Siemens Plessey
- Type: Private
- Industry: Aerospace/Defence Electronics Engineering
- Founded: 1989 (as Siemens Plessey)
- Defunct: 1997
- Fate: UK defence assets merged with BAe (1997) German defence assets merged with DASA (1997)
- Successor: BAe (1997 - 1999) DASA (1997 - 2000) BAE Systems (1999 till date) EADS (2000 till date)
- Headquarters: United Kingdom
- Products: Electronics

= Siemens Plessey =

Siemens Plessey was the name given to the Plessey assets acquired by Siemens in 1989. Today most of these units are part of BAE Systems while some units are now part of EADS.

==History==

===Background: before 1989===
The history of the evolution of Siemens Plessey division traces to 1988, when the UK regulatory authorities rejected a full merger between the British-based industrial conglomerate - General Electric Company plc (GEC), and the Plessey company - a historic British-based international electronics, defence and telecommunications company founded in 1917. Plessey was at the time the second largest defence electronics contractor to the Ministry of Defence and the largest supplier of traffic control equipment. As a solution, GEC and Plessey merged their communications businesses the same year to form GEC Plessey Telecommunications (GPT).

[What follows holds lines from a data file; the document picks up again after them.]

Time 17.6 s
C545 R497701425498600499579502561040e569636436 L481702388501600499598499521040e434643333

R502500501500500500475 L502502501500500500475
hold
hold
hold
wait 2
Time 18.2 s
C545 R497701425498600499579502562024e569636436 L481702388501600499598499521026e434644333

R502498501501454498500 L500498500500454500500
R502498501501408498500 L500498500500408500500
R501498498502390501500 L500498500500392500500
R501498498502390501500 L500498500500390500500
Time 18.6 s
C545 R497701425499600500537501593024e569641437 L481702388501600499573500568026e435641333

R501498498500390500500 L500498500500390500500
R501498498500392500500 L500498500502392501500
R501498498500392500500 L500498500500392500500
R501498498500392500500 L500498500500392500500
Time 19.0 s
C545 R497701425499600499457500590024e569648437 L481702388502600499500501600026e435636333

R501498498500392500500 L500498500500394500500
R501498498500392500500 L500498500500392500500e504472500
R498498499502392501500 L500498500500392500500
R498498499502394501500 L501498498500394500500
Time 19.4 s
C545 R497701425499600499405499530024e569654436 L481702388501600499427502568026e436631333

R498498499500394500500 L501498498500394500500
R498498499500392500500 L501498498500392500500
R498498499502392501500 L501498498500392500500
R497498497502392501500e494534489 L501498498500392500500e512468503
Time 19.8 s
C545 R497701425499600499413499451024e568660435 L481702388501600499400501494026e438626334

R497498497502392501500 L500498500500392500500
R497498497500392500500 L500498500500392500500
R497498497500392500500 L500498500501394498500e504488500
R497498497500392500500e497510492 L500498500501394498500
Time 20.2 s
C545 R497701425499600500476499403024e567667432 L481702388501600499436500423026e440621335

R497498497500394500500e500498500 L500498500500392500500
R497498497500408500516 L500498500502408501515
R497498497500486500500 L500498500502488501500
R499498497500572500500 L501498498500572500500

=== Acquisition of Plessey, and Siemens Plessey: 1989-1997===
In 1989, GEC and Siemens AG set up a joint holding company, GEC Siemens plc, to launch a hostile takeover of Plessey, which succeeded. Most of Plessey's assets were divided between the companies (see: Plessey#Break-up of the business); except the 1988 founded GEC-Plessey joint venture - GPT, which was converted to a '60/40 GEC/Siemens joint venture'.

The division of Plessey between these two partners meant the deal met with little regulatory opposition. Siemens acquired Plessey's radar systems, defence systems and traffic control businesses. The defence electronics operations became Siemens Plessey Systems (commonly referred to as Siemens Plessey) and Siemens Plessey Electronics Systems (Australia).

In 1997, Siemens came to an agreement with British Aerospace and DaimlerChrysler Aerospace AG (DASA) for the takeover of its defence electronics unit. BAe acquired the Siemens Plessey's defence businesses in UK, while DASA acquired the German part of the operations.

===Subsequent history: 1997 - to date===
The BAe acquired parts were eventually amalgamated into BAE Systems - formed by the 1999 merger of BAe and Marconi Electronic Systems (MES). The DASA acquired assets became part of EADS in July 2000 when DASA merged with the French Aérospatiale-Matra and Construcciones Aeronáuticas SA (CASA) of Spain.

Siemens Traffic Controls continued to operate as a unit of Siemens which later became part of Siemens Mobility before being sold to Mundys under the new name Yunex Traffic.